Unit of study_

# STAT2011: Probability and Estimation Theory

## Overview

This unit provides an introduction to probability, the concept of random variables, special distributions including the Binomial, Hypergeometric, Poisson, Normal, Geometric and Gamma and to statistical estimation. This unit will investigate univariate techniques in data analysis and for the most common statistical distributions that are used to model patterns of variability. You will learn the method of moments and maximum likelihood techniques for fitting statistical distributions to data. The unit will have weekly computer classes where you will learn to use a statistical computing package to perform simulations and carry out computer intensive estimation techniques like the bootstrap method. By doing this unit you will develop your statistical modelling skills and it will prepare you to learn more complicated statistical models.

### Details

Academic unit Mathematics and Statistics Academic Operations STAT2011 Probability and Estimation Theory Semester 1, 2023 Normal day Remote 6

### Enrolment rules

 Prohibitions ? STAT2911 (MATH1X21 or MATH1931 or MATH1X01 or MATH1906 or MATH1011) and (DATA1X01 or MATH10X5 or MATH1905 or STAT1021 or ECMT1010 or BUSS1020) None Yes

### Teaching staff and contact details

Coordinator Clara Grazian, clara.grazian@sydney.edu.au Clara Grazian

## Assessment

Type Description Weight Due Length
Supervised exam

Final exam
60% Formal exam period 2 hours
Outcomes assessed:
Online submission of 3 computer lab reports
5% Multiple weeks Variable
Outcomes assessed:
Tutorial quiz Quiz 1
Online quiz 1, during last lecture of Week 5
10% Week 05
Due date: 22 Mar 2023 at 13:00
45 mins
Outcomes assessed:
Tutorial quiz Quiz 2
Online quiz 2, during last lecture of Week 11
10% Week 11
Due date: 10 May 2023 at 13:00
45 mins
Outcomes assessed:
Assignment Assignment
Assignment
15% Week 12
Due date: 19 May 2023 at 23:59
1 week
Outcomes assessed:

Detailed information for each assessment can be found on Canvas.

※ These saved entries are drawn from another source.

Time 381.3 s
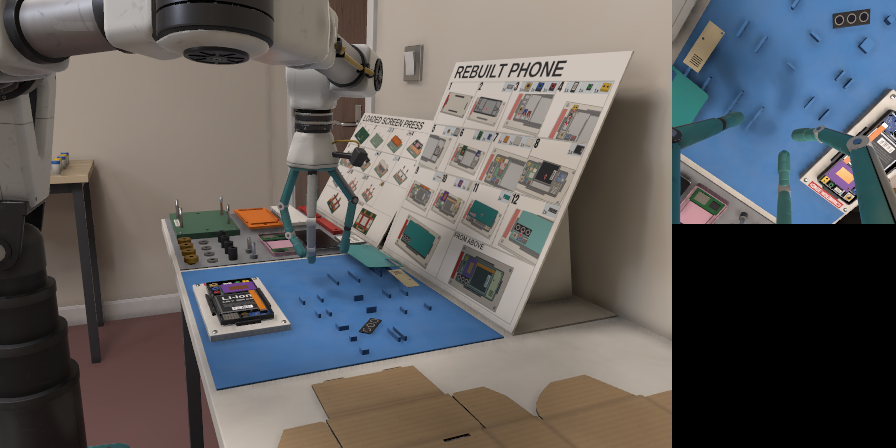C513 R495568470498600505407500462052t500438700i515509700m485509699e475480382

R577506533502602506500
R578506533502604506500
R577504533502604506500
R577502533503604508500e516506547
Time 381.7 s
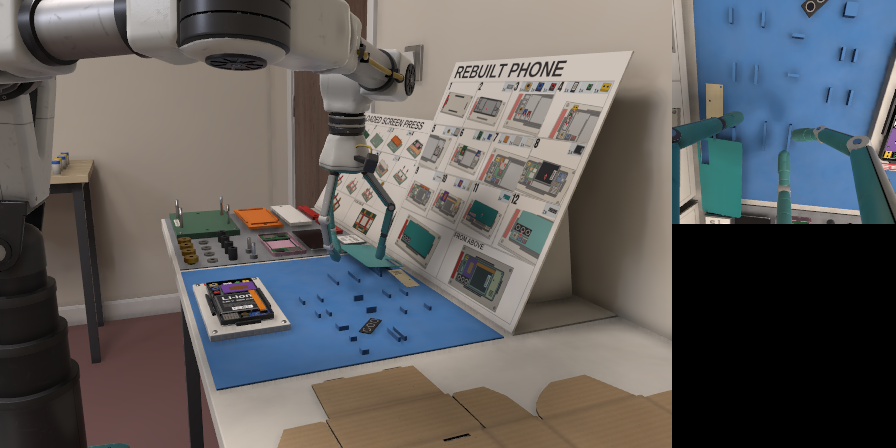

• Final exam: If a second replacement exam is required, this exam may be delivered via an alternative assessment method, such as a viva voce (oral exam). The alternative assessment will meet the same learning outcomes as the original exam. The format of the alternative assessment will be determined by the unit coordinator.

### Assessment criteria

Result name

Mark range

Description

High distinction

85 - 100

At HD level, a student demonstrates a flair for the subject as well as a detailed and comprehensive understanding of the unit material. A ‘High Distinction’ reflects exceptional achievement and is awarded to a student who demonstrates the ability to apply their subject knowledge and understanding to produce original solutions for novel or highly complex problems and/or comprehensive critical discussions of theoretical concepts.

Distinction

75 - 84

At DI level, a student demonstrates an aptitude for the subject and a well-developed understanding of the unit material. A ‘Distinction’ reflects excellent achievement and is awarded to a student who demonstrates an ability to apply their subject knowledge and understanding of the subject to produce good solutions for challenging problems and/or a reasonably well-developed critical analysis of theoretical concepts.

Credit

65 - 74

At CR level, a student demonstrates a good command and knowledge of the unit material. A ‘Credit’ reflects solid achievement and is awarded to a student who has a broad general understanding of the unit material and can solve routine problems and/or identify and superficially discuss theoretical concepts.

Pass

50 - 64

At PS level, a student demonstrates proficiency in the unit material. A ‘Pass’ reflects satisfactory achievement and is awarded to a student who has threshold knowledge.

Fail

0 - 49

When you don’t meet the learning outcomes of the unit to a satisfactory standard.

### Late submission

In accordance with University policy, these penalties apply when written work is submitted after 11:59pm on the due date:

• Deduction of 5% of the maximum mark for each calendar day after the due date.
• After ten calendar days late, a mark of zero will be awarded.

### Special consideration

If you experience short-term circumstances beyond your control, such as illness, injury or misadventure or if you have essential commitments which impact your preparation or performance in an assessment, you may be eligible for special consideration or special arrangements.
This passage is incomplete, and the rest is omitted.